I have both of them and the truth is - as most people know - they both have pros and cons. If you're not too bothered about realistic behavior (see above) and your decision is an economical one, the iFly with its expansion packs is cheaper.

You can't really go wrong with either one at the end of the day however and both are tons of quality for your money.
#Pmdg 737 free prepar3d update#
I'm not sure though if this might change when LM update the lighting and shaders again. What the iFly has going for it in terms of VC is that is was designed specifically for P3D v5 and so the cockpit isn't affected by the dark cockpits bug in P3D like many aircraft (even P3D's default aircraft 🙄) as well as the NGXu.

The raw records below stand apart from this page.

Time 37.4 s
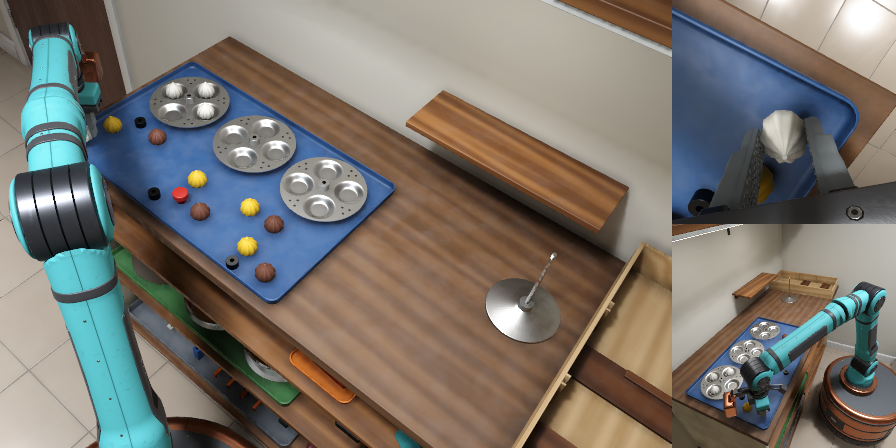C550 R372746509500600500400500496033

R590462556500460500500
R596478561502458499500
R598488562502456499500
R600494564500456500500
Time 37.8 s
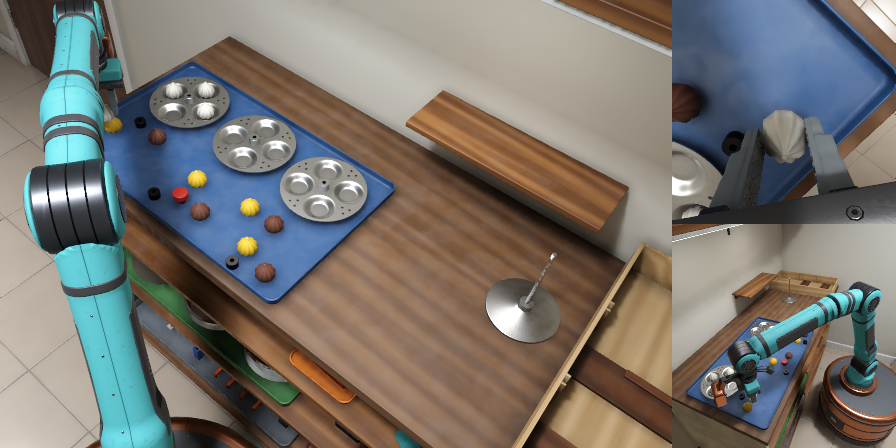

This is perhaps not so important for others but it bothers me quite a bit when you know what the real ones look like. I also prefer the NGXu because of the displays which exactly match the real ones, whereas those in the iFly (while of course correctly depicting all the information) differ slightly in design such as fonts used, spaces between information or size of text/numbers. Another example is of this is engine spooling speed and other engine behavior which isn't realistic because it relies on P3D's unrealistic models for this too. Most developers these days simulate this outside of P3D with custom models in accordance with real aircraft behavior, so I personally find this rather disappointing that iFly don't use external coding to overcome P3D limitations. This also results in unrealistic fuel burn during taxi as a side effect. In real aircraft, you only need very little breakaway thrust above idle, if any at all, and the engine are kept at idle (unless going uphill for example) with the airplane rolling about nicely. The most prominent example of this is the taxi behavior which is using P3D's internal ground friction model, which means you have to apply more thrust than you should have to and have to keep adding thrust or maintaining constant thrust above idle to keep the airplane rolling and prevent it from slowing down, which is not how a real 737 or any airliner like it behaves at all. This means the aircraft, while very good in other aspects, is restricted to using P3D's core models which aren't very realistic and thus the iFly lacks realism in these systems. What's unfortunately a complete deal breaker for me with the iFly is that they are not using external processes to simulate things like custom physics, engine behavior, etc. PMDG are working an LNAV and flight director update and to simulate proper RF legs for the entire fleet, this however has been a long wait although they've indicated it's close to being rolled out for 747 first and then the others. What the iFly does better I think is tracking the magenta line, flight director guidance is more accurate and reliable and, as far as I'm aware, it flies RF legs properly without having to resort to pseudo-waypoints to build the arc.